Kathiresan Sekar, Willer Cristen J, Peloso Gina M, Demissie Serkalem, Musunuru Kiran, Schadt Eric E, Kaplan Lee, Bennett Derrick, Li Yun, Tanaka Toshiko, Voight Benjamin F, Bonnycastle Lori L, Jackson Anne U, Crawford Gabriel, Surti Aarti, Guiducci Candace, Burtt Noel P, Parish Sarah, Clarke Robert, Zelenika Diana, Kubalanza Kari A, Morken Mario A, Scott Laura J, Stringham Heather M, Galan Pilar, Swift Amy J, Kuusisto Johanna, Bergman Richard N, Sundvall Jouko, Laakso Markku, Ferrucci Luigi, Scheet Paul, Sanna Serena, Uda Manuela, Yang Qiong, Lunetta Kathryn L, Dupuis Josée, de Bakker Paul I W, O'Donnell Christopher J, Chambers John C, Kooner Jaspal S, Hercberg Serge, Meneton Pierre, Lakatta Edward G, Scuteri Angelo, Schlessinger David, Tuomilehto Jaakko, Collins Francis S, Groop Leif, Altshuler David, Collins Rory, Lathrop G Mark, Melander Olle, Salomaa Veikko, Peltonen Leena, Orho-Melander Marju, Ordovas Jose M, Boehnke Michael, Abecasis Gonçalo R, Mohlke Karen L, Cupples L Adrienne
Cardiovascular Research Center and Cardiology Division, Massachusetts General Hospital, Boston, Massachusetts 02114, USA.
Nat Genet. 2009 Jan;41(1):56-65. doi: 10.1038/ng.291. Epub 2008 Dec 7.
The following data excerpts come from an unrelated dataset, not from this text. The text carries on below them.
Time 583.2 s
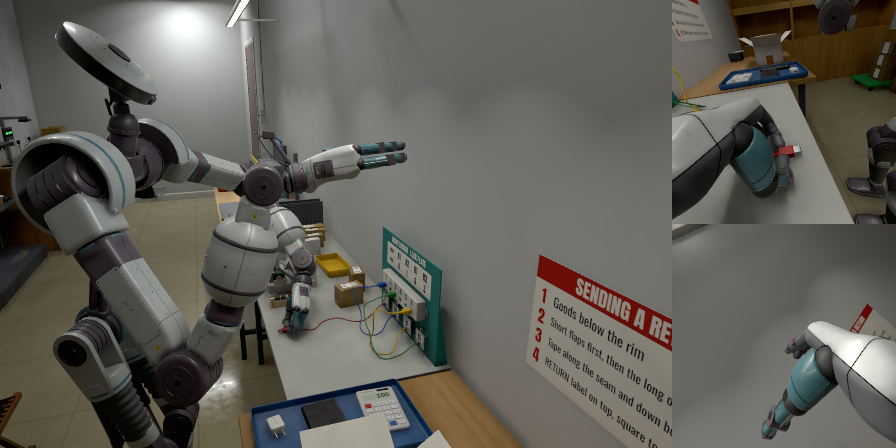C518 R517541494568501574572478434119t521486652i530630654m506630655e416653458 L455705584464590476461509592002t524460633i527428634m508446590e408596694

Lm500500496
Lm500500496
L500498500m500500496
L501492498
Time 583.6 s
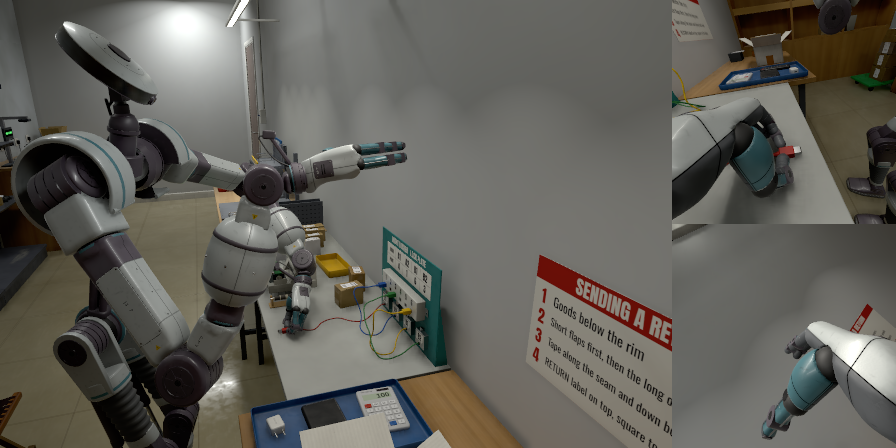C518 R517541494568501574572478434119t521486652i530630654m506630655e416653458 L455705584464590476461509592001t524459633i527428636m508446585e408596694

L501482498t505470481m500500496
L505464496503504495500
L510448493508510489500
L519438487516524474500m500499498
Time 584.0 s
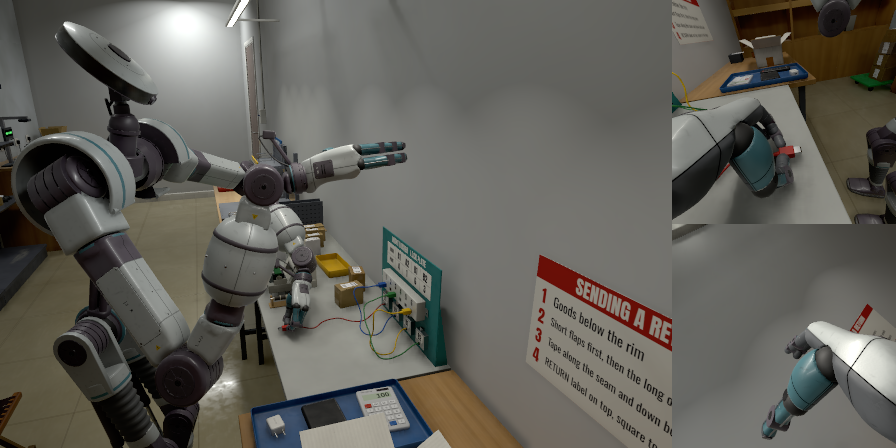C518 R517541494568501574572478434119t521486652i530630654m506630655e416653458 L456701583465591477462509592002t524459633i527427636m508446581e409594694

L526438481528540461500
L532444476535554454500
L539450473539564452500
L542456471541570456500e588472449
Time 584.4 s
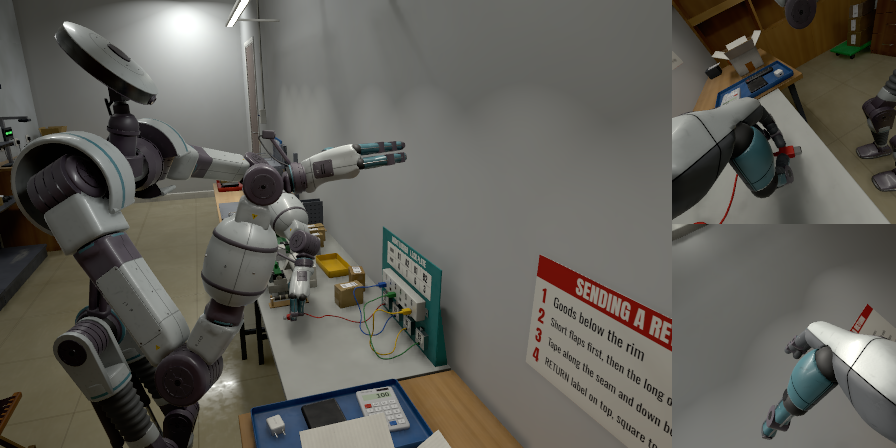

Blood low-density lipoprotein (LDL) cholesterol, high-density lipoprotein (HDL) cholesterol and triglyceride levels are risk factors for cardiovascular disease. To dissect the polygenic basis of these traits, we conducted genome-wide association screens in 19,840 individuals and replication in up to 20,623 individuals. We identified 30 distinct loci associated with lipoprotein concentrations (each with P < 5 x 10(-8)), including 11 loci that reached genome-wide significance for the first time. The 11 newly defined loci include common variants associated with LDL cholesterol near ABCG8, MAFB, HNF1A and TIMD4; with HDL cholesterol near ANGPTL4, FADS1-FADS2-FADS3, HNF4A, LCAT, PLTP and TTC39B; and with triglycerides near AMAC1L2, FADS1-FADS2-FADS3 and PLTP. The proportion of individuals exceeding clinical cut points for high LDL cholesterol, low HDL cholesterol and high triglycerides varied according to an allelic dosage score (P < 10(-15) for each trend). These results suggest that the cumulative effect of multiple common variants contributes to polygenic dyslipidemia.
血液低密度脂蛋白(LDL)胆固醇、高密度脂蛋白(HDL)胆固醇和甘油三酯水平是心血管疾病的危险因素。为剖析这些性状的多基因基础,我们对19840名个体进行了全基因组关联筛查,并在多达20623名个体中进行了重复验证。我们鉴定出30个与脂蛋白浓度相关的不同位点(每个位点P < 5 × 10⁻⁸),其中11个位点首次达到全基因组显著性水平。这11个新定义的位点包括与ABCG8、MAFB、HNF1A和TIMD4附近的LDL胆固醇相关的常见变异;与ANGPTL4、FADS1 - FADS2 - FADS3、HNF4A、LCAT、PLTP和TTC39B附近的HDL胆固醇相关的常见变异;以及与AMAC1L2、FADS1 - FADS2 - FADS3和PLTP附近的甘油三酯相关的常见变异。超过高LDL胆固醇、低HDL胆固醇和高甘油三酯临床切点的个体比例根据等位基因剂量评分而有所不同(每种趋势的P < 10⁻¹⁵)。这些结果表明,多个常见变异的累积效应导致了多基因性血脂异常。